2010 is here and if you ask around, many say it’s come none to soon! 2009 was a difficult year for a lot of folks, in Missouri and across the US, with a troublesome economy, and lots of questions about where our country was headed.

So more than ever as we look ahead to the new year it is time for resolutions and making sure you are organized and ready to face the months and the year ahead—in your house, within your family, and always important: your finances.

As you set resolutions for the new year, think about your financial picture. If you have an advisor that you work with, schedule a meeting with him just to check in and make sure your investments are still tracking your goals. If you don’t have an estate plan established, with a will and documents covering powers of attorney, you should do so. Maybe you have a resolution to be a better saver; see if you can set up some automatic withdrawal plans so that a portion of your paycheck goes into a savings account, or into a investment fund or an IRA, automatically.

It’s a great time to review levels of coverage, as well, for your life insurance policies—whether they are term life, variable life, or if you have several policies (as part of an employer’s benefit package and on your own, for example). Discuss with your advisor what your needs are, for your life insurance policy (an investment vehicle, to cover your spouse and/or children in the event of your passing, etc)—and be sure that together you agree that your children or spouse are covered at the appropriate level; an advisor can help you run scenarios on what college expenses or the like might be. Be sure that you are not “over-covered”—this is less common than being “under-covered”, but if you have too much life insurance, together you and your advisor may determine that your money could be better invested (tax wise and “potential for growth” wise) elsewhere.

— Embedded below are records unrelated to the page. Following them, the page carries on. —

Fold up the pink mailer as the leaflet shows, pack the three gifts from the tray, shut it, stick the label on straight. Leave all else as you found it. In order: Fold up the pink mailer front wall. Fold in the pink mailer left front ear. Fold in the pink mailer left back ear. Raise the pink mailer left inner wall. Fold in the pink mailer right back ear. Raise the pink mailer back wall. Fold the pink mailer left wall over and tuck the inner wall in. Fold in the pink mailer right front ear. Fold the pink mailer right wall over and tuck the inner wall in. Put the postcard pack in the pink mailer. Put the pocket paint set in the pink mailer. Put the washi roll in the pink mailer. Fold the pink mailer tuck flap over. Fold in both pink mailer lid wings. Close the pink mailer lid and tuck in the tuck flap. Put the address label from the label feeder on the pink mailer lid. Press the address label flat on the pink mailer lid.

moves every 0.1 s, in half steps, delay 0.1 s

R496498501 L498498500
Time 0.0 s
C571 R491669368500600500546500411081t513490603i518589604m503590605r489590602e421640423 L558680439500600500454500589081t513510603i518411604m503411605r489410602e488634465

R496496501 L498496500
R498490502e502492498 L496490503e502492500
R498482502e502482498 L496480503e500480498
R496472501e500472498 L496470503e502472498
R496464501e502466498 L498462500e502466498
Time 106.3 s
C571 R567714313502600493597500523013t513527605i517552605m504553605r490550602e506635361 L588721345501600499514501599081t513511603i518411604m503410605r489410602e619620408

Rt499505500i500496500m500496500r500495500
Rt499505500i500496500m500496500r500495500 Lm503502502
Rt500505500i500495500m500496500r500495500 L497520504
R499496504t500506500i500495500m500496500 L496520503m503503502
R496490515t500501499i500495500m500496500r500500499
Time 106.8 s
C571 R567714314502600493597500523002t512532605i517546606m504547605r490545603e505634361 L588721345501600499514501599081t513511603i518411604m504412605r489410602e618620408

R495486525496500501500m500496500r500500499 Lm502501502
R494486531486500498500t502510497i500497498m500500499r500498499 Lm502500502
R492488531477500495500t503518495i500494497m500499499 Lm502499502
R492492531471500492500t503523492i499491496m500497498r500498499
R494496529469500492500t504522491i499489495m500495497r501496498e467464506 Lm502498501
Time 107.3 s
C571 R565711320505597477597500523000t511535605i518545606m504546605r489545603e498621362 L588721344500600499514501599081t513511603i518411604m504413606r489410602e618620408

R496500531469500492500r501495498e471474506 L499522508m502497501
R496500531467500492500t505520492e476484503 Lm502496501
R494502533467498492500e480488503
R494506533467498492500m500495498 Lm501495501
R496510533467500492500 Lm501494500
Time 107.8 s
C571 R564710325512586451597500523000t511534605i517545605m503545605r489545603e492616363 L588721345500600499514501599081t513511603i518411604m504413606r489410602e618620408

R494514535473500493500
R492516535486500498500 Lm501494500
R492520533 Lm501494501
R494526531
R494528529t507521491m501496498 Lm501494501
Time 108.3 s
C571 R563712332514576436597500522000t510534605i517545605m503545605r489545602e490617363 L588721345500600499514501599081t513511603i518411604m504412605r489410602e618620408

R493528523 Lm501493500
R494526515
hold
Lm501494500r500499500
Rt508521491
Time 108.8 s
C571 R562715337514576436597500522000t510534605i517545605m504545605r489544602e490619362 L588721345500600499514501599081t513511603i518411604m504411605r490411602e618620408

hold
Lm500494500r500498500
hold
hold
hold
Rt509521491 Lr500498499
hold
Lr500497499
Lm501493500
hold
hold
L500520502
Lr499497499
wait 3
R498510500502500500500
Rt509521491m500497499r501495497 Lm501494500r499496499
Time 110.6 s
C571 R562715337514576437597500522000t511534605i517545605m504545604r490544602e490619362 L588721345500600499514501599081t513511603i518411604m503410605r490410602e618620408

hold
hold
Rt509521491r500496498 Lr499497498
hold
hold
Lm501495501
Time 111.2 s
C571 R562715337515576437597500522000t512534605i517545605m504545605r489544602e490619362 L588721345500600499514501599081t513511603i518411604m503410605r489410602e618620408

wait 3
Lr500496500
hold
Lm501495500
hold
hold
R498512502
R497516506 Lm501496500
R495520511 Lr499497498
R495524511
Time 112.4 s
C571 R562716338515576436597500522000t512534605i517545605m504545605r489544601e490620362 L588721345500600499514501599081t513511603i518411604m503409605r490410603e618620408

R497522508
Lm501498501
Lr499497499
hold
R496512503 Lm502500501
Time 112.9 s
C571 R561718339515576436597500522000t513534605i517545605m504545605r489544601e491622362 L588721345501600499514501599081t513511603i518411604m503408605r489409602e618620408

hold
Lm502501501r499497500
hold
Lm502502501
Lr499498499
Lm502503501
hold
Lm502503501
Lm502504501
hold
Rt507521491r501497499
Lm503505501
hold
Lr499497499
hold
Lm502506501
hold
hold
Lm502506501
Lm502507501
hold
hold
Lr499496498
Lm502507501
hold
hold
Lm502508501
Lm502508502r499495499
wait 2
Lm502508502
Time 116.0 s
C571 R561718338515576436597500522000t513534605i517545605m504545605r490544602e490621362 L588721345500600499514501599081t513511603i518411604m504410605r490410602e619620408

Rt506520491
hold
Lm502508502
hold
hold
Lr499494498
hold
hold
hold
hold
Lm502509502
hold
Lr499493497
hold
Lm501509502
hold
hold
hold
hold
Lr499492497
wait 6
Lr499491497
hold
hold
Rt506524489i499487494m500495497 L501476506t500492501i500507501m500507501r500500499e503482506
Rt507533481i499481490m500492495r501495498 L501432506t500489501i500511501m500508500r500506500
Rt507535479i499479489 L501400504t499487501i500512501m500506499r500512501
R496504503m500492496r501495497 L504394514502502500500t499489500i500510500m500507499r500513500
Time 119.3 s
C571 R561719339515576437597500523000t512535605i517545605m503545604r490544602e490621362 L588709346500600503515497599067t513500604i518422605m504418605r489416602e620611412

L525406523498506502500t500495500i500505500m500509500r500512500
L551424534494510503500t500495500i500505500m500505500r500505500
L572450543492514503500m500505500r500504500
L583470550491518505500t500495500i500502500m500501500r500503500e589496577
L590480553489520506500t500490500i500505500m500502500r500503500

And, it may be a wise time to ask your insurance provider if there is anything you can do to make your policy more cost-effective (changing deductibles, etc) for a homeowner’s or a health insurance policy.

The big picture: as you set resolutions and make a plan for goals for the year, don’t neglect your financial picture. A conversation with your advisor or some simple steps put in place now can have an impact on your entire year, so don’t delay!